The way to dispose of an entire list is as follows.
var myList, listPtr, nextPtr : PList;
:
listPtr := myList; (* start at start, obviously *)
myList := nil; (* mark list as empty *)
while listPtr <> nil do (* continue until end *)
begin
nextPtr := listPtr^.next; (* save pointer to next *)

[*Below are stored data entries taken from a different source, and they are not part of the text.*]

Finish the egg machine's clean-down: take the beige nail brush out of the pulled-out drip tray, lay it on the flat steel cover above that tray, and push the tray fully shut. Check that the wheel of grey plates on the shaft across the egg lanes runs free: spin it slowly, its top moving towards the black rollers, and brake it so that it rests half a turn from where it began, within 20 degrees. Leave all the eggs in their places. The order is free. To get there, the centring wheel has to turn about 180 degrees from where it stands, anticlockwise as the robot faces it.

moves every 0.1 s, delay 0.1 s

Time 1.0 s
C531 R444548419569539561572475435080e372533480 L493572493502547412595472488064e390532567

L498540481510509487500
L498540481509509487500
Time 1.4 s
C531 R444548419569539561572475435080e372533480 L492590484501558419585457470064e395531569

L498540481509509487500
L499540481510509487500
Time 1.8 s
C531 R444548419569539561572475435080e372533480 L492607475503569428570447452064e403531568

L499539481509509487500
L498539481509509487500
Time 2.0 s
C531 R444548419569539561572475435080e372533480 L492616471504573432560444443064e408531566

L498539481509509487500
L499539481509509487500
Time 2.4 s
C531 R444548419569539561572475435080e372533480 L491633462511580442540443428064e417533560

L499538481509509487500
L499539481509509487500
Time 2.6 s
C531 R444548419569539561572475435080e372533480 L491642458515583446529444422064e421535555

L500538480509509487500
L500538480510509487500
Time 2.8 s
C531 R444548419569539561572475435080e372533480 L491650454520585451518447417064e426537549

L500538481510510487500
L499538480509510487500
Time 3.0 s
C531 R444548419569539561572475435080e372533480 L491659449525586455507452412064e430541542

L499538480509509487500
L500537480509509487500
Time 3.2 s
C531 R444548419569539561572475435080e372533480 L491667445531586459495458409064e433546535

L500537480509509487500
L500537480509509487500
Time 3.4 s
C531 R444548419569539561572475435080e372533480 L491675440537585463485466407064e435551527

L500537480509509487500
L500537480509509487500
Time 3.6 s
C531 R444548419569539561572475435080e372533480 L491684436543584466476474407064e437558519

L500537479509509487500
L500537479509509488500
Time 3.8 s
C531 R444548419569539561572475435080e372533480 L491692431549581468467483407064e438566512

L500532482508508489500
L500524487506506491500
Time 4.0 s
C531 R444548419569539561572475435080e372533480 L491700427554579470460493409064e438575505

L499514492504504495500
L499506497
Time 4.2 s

dispose (listPtr); (* kill current *)
listPtr := nextPtr; (* move to next *)
end;
The reason you need to save a pointer to the next record is because, once you dispose of the current one, you're not allowed to access its fields. So you have to save it before the dispose
.
This can be seen in the following complete program, which constructs a two element list, prints it, the disposes of the entire list.
Program TestProg(output);
type
PList = ^TList;
TList = record
num : integer;
next: PList;
end;
var
myList : PList;
listPtr : PList;
nextPtr : PList;
begin
(* Construct list 42 -> 99 -> 12 -| *)
new (myList);
new (myList^.next);
new (myList^.next^.next);
myList^.next^.next^.next := nil;
myList^.num := 42;
myList^.next^.num := 99;
myList^.next^.next^.num := 12;
(* Traverse list *)
listPtr := myList;
while listPtr <> nil do
begin
writeln (listptr^.num);
listPtr := listPtr^.next;
end;
(* Clear list *)
listPtr := myList;
while listPtr <> nil do
begin
nextPtr := listPtr^.next;
dispose (listPtr);
listPtr := nextPtr;
end;
myList := nil;
end.